Kubernetes Health Probes — Liveness, Readiness, and Startup Explained
Your pod shows Running status, but the app inside crashed five minutes ago. Users get 502 errors while Kubernetes happily reports everything is fine. Without health probes, Kubernetes has no idea whether your application is actually working — it only knows the process is alive.
Why Health Probes Matter
By default, Kubernetes considers a container "healthy" as long as the main process (PID 1) is running. But a running process does not mean a functioning application. Your web server could be stuck in a deadlock, your database connection pool exhausted, or your app caught in an infinite loop. Health probes give Kubernetes eyes into your application's actual state.

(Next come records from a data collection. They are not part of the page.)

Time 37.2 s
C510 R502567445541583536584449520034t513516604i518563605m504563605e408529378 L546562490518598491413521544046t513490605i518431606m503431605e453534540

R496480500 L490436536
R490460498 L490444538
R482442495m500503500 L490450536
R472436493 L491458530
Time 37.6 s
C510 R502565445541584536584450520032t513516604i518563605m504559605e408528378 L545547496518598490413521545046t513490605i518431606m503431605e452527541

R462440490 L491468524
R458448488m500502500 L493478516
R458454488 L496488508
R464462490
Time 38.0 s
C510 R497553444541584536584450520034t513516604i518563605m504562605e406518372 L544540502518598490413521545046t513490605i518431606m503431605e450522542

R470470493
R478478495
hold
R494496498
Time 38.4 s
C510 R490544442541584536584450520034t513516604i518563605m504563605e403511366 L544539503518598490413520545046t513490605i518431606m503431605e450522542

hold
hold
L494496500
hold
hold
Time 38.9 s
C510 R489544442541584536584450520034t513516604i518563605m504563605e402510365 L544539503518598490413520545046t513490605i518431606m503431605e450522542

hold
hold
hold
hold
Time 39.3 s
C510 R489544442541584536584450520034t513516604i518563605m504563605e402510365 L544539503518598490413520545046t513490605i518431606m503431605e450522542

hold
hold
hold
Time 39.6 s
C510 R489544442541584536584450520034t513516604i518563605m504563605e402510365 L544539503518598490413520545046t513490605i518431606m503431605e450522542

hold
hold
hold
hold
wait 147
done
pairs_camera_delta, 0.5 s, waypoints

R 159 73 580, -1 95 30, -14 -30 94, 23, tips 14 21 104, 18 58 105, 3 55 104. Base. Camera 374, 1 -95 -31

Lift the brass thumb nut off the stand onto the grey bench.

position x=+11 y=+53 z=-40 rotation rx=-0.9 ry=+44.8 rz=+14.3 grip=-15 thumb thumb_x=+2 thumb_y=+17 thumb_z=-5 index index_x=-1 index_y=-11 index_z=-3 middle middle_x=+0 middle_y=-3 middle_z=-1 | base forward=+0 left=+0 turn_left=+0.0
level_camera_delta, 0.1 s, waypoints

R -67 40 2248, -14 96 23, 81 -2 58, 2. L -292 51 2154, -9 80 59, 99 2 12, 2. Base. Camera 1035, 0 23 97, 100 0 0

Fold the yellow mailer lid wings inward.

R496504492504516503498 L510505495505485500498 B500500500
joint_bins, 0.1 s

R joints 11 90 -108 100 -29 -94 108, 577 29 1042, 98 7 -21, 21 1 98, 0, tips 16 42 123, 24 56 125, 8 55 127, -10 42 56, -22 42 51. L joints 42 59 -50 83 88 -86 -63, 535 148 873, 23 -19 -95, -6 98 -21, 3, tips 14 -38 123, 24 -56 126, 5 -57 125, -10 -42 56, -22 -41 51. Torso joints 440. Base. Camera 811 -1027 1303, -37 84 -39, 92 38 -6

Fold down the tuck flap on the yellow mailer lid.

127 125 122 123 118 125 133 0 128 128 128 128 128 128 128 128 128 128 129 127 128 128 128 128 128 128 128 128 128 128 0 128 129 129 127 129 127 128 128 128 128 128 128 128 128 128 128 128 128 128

# Without probes: pod shows Running even though the app is broken
kubectl get pods
# NAME READY STATUS RESTARTS AGE
# my-app 1/1 Running 0 45m
# ^ Looks healthy, but returning 500 errors to every request
Kubernetes provides three types of probes, each serving a different purpose in the pod lifecycle.
Liveness Probe — Restart Unhealthy Containers
The liveness probe answers one question: is this container still working? If the liveness probe fails, Kubernetes kills the container and restarts it according to the pod's restartPolicy.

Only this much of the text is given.